以上の諸点は、説明できない、矛盾した項目は除くという最終点検をするのに役立つ。
災害発生の状況とその原因についての最終結論に到達しても、報告がこれらの点に限られている場合不完全だと事業者にみなされることもある。結局のところ、事業者は報告書に基づいた措置をとりたいと考えているからである。とるべき措置(特定のリスクに対する正式な再調査と新規対策の立案など)を最終決定するのは取締役会かもしれないが、慎重に検討された勧告が調査報告書に記載されていれば、取締役は十分な情報に基づいて決定を下せる。
勧告
したがって、もっとも重要な最終段階は、同種の災害の再発を防止するための、賢明で実用的な一連の勧告をまとめることである。関係する作業プロセスと、組織内の全体的状況を把握してしまえば、現実的な勧告をまとめるのはむずかしいことではない。一般的な勧告だけを作成したいという誘惑に抵抗すること。そうすれば時間と労力の節約になるかもしれないが、結局は他の誰かがより大きな時間と労力を費やすことになるか、もっとありそうなケースでは、災害に対して効果のない、その場しのぎの行動計画ができあがることになる。

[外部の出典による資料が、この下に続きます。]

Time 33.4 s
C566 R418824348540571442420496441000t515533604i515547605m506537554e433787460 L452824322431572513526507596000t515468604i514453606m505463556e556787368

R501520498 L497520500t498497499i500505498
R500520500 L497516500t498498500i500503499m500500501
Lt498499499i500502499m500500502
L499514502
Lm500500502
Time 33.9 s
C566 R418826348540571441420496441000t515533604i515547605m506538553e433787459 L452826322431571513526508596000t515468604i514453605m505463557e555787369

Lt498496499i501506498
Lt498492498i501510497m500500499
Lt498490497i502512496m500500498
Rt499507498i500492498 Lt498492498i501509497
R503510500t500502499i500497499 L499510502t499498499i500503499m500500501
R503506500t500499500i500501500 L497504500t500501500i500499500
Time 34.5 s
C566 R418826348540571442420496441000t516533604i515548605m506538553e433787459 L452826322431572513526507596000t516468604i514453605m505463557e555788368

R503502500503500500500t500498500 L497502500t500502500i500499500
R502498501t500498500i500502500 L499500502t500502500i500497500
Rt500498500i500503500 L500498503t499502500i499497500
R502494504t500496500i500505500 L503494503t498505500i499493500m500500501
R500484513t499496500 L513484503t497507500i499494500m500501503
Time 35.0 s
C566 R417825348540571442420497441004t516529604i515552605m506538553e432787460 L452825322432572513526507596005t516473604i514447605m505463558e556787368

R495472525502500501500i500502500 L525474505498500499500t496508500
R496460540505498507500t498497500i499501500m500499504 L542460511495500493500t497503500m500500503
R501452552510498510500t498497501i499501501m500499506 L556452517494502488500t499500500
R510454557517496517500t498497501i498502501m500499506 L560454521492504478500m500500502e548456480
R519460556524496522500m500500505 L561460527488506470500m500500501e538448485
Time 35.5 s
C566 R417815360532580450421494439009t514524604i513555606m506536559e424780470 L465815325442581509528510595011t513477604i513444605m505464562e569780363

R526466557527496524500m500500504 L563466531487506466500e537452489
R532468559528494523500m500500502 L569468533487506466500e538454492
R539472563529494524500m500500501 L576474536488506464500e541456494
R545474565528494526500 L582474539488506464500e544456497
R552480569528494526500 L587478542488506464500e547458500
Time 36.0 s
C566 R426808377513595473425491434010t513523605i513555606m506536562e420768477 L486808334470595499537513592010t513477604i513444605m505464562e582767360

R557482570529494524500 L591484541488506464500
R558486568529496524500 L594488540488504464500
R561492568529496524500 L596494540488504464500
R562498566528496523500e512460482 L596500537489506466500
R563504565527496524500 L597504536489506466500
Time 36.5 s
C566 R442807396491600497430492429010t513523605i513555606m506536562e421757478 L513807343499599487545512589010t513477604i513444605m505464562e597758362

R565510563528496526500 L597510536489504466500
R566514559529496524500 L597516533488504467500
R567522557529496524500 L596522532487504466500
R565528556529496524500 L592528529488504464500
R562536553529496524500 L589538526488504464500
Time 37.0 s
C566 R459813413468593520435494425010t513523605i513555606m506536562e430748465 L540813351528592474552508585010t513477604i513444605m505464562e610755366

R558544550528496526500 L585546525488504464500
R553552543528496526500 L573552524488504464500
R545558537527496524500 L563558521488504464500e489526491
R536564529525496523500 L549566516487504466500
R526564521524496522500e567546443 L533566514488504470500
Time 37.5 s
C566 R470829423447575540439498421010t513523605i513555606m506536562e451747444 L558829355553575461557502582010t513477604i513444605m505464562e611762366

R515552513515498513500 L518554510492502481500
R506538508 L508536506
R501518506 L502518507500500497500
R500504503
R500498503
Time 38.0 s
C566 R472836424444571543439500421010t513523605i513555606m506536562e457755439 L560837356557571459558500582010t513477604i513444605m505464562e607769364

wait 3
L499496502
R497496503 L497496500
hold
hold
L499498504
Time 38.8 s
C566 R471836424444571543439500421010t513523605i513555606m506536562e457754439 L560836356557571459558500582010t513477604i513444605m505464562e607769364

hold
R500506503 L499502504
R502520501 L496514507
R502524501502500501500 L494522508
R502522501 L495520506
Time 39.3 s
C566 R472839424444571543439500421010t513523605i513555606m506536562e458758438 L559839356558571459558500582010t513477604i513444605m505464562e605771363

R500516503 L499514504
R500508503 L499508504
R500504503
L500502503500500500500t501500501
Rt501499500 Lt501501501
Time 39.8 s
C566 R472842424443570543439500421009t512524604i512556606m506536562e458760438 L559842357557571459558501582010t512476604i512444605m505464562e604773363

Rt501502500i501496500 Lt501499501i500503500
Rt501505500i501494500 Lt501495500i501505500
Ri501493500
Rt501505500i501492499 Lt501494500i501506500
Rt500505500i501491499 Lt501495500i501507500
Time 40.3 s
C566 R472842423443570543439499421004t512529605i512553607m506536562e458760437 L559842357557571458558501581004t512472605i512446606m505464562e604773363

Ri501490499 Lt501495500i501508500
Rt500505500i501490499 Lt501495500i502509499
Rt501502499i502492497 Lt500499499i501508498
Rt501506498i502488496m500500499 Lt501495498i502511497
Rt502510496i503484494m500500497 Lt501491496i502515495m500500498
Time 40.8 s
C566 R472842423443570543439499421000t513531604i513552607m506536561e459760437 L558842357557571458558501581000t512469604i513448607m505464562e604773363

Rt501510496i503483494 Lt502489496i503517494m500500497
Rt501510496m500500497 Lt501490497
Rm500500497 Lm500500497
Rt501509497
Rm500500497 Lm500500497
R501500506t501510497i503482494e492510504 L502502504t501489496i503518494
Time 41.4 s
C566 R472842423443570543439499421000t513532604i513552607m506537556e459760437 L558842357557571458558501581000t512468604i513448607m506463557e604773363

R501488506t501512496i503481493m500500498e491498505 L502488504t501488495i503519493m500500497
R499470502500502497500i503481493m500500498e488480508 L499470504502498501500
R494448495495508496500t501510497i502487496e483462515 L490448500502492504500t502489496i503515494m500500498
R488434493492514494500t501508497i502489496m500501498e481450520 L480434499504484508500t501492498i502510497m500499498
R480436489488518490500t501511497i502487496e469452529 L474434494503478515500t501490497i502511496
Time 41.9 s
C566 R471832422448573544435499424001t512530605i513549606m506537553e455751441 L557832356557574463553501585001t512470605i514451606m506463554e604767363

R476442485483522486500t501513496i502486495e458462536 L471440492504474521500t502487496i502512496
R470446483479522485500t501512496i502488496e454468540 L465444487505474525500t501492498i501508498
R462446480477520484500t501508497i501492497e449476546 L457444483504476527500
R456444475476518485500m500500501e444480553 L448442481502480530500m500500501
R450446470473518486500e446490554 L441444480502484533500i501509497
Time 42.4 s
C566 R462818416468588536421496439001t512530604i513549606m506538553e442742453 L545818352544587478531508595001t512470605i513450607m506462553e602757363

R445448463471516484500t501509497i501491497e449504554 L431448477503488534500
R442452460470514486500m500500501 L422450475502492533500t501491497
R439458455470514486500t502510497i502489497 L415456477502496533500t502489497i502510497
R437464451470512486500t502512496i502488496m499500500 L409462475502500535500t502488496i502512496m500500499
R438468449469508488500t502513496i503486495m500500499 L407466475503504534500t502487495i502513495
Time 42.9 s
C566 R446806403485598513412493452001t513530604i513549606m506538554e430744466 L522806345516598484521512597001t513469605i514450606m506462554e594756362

たとえば、見通しのきかない曲がり角が災害の一因になったと判断した場合、単純に「見通しのきかない曲がり角をなくす」という勧告を出すよりも、以下の点を提案する方がいいだろう。
- 災害が発生した小さな倉庫の南東の角にミラーを設置する。および
- 現場の全体にわたる曲がり角で、必要な箇所にミラーを設置する。
過失責任の可能性のある個人を懲罰する勧告を作成してはならない。これは調査の本来の目的に反するだけではない。将来の事故原因調査での協力、信頼、および自由な情報提供の機会を少なくする。
万一、災害の原因を明確に判定できなくても、業務の安全面での欠陥を発見することがある。報告書の付属文書にこうした欠陥を指摘し、改善勧告を記載するのが望ましい。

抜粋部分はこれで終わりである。